Technically speaking, today trading action suggested that Monday's low will be retest and exceeded. A decline to below the 105 level will confirm this.
Thursday sell-off had pushed the CBOE Volatility Index (VIX) to a level that had not seen since 2003 in four years. This action suggested that stocks have further to fall.
Despite what was the S&P 500's worst one-day decline since March 2003, the "
Swing-Trader Bulletin" continues to do extremely well with
Starbucks Corp (
SBUX) rose for a four straight session.
Cepheid (
CPHD) also jumped on heavy volume. The position has an unrealized gain of almost 20% in just 3 days. Of the nine different portfolio holdings, four hold 10%-23% unrealized gains each. Three hold 2%-7% unrealized gains each. And only two carry a small lost of 1-4% each.
Let's take a look at the major indice charts:
The Standard & Poors 500 Index (daily) chart above addresses a short-term frame. With its most influential sector also the day's weakest spot, it wasn't surprised to see the S&P 500 outpaced its peers to the downside. As noted above, Thursday sell-off had marked the board market index worst one-day decline since March 2003 with all of its 10 economic sectors closed sharply lower, plunged about 3% on average.
General speaking, Monday's low of 1427 is the key level to watch in the upcoming days. Bear in mind that a close below this level will open the gate to further downside.
The Dow Jones Industrials Average (daily) chart above addresses a short-term frame. As predicted, the blue-chips index reversed sharply after the test of resistant at the 50-day moving average was met with even stronger wave of selling pressure. Keep last week low of 13132 on your trading radar for a move to below this level will increase the probability for a test of the double support (the spring bullish breakout point + the 200-day moving average) around the 12700 level.

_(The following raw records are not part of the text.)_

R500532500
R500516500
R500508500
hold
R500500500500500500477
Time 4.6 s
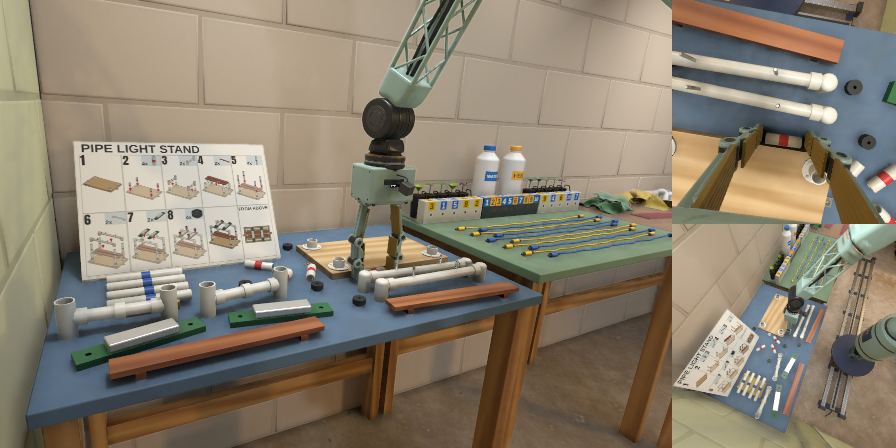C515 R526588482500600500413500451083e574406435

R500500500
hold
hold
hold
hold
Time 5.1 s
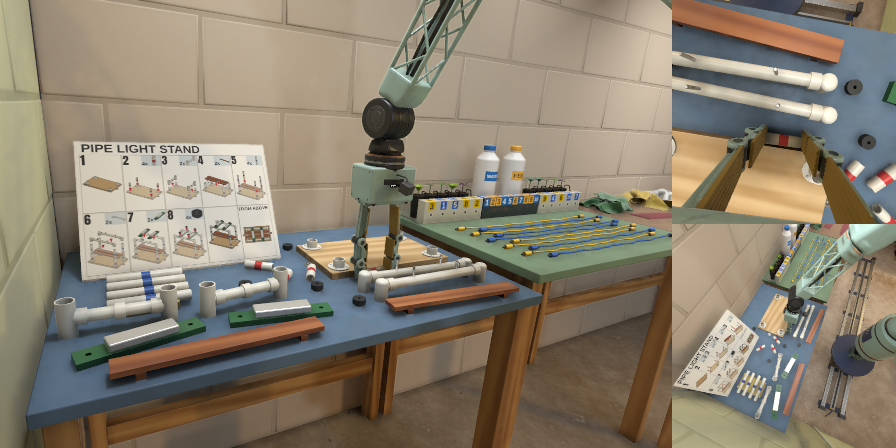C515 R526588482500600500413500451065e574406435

Bottom line: general speaking, Thursday trading action indicated that the market is on a verge of breaking down and this does not bode well for the bulls. With that said, a downside follow-through in the upcoming days, especially if accompany by a breakdown to below the S&P 1360 will complete the huge bearish double top pattern (we'll discuss this in the weekly market outlook) and hence, spell the end of this four years old bull market.